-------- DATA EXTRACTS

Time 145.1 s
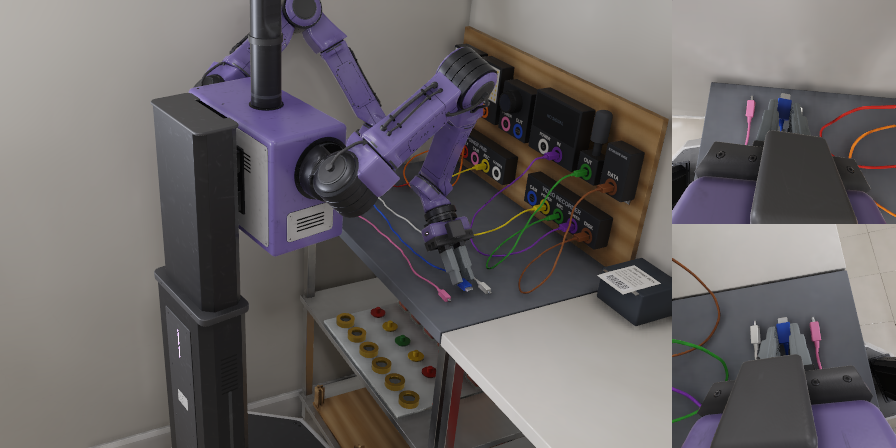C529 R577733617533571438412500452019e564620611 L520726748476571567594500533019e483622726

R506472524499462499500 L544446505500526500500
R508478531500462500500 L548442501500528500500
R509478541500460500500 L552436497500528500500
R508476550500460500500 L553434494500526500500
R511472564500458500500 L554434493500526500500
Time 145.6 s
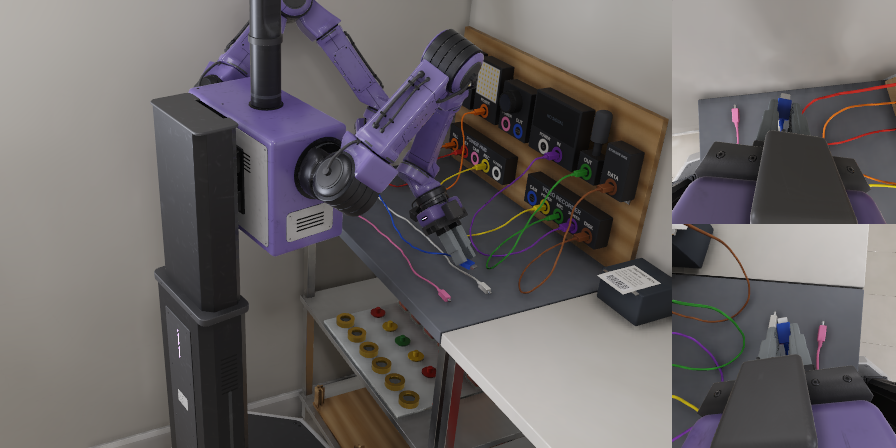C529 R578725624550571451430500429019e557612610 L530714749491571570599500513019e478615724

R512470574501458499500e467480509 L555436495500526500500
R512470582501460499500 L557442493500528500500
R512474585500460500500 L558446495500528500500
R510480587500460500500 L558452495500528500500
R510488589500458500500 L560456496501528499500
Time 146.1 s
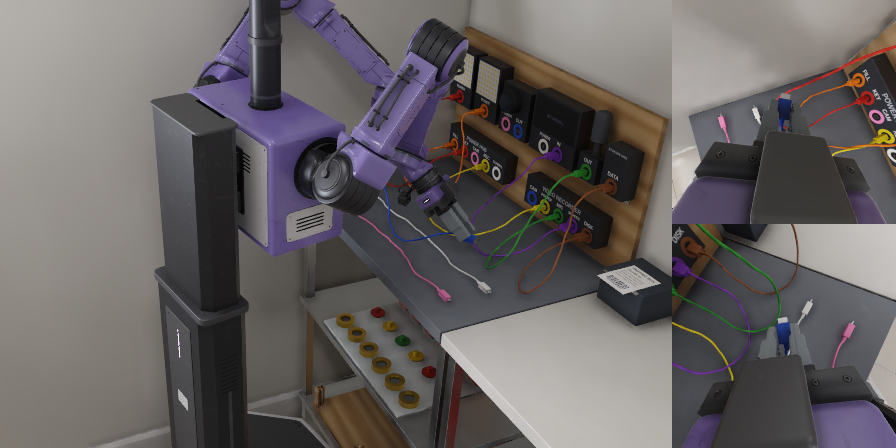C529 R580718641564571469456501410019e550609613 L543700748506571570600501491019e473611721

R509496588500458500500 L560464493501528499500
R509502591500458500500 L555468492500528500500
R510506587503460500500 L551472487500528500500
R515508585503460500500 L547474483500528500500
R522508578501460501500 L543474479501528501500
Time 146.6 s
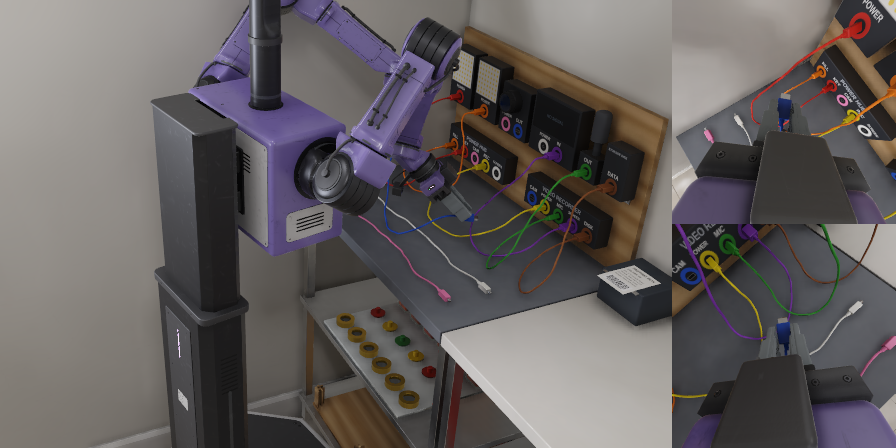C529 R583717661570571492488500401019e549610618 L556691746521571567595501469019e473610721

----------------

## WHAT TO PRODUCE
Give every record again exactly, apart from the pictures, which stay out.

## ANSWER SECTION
Time 145.1 s
C529 R577733617533571438412500452019e564620611 L520726748476571567594500533019e483622726

R506472524499462499500 L544446505500526500500
R508478531500462500500 L548442501500528500500
R509478541500460500500 L552436497500528500500
R508476550500460500500 L553434494500526500500
R511472564500458500500 L554434493500526500500
Time 145.6 s
C529 R578725624550571451430500429019e557612610 L530714749491571570599500513019e478615724

R512470574501458499500e467480509 L555436495500526500500
R512470582501460499500 L557442493500528500500
R512474585500460500500 L558446495500528500500
R510480587500460500500 L558452495500528500500
R510488589500458500500 L560456496501528499500
Time 146.1 s
C529 R580718641564571469456501410019e550609613 L543700748506571570600501491019e473611721

R509496588500458500500 L560464493501528499500
R509502591500458500500 L555468492500528500500
R510506587503460500500 L551472487500528500500
R515508585503460500500 L547474483500528500500
R522508578501460501500 L543474479501528501500
Time 146.6 s
C529 R583717661570571492488500401019e549610618 L556691746521571567595501469019e473610721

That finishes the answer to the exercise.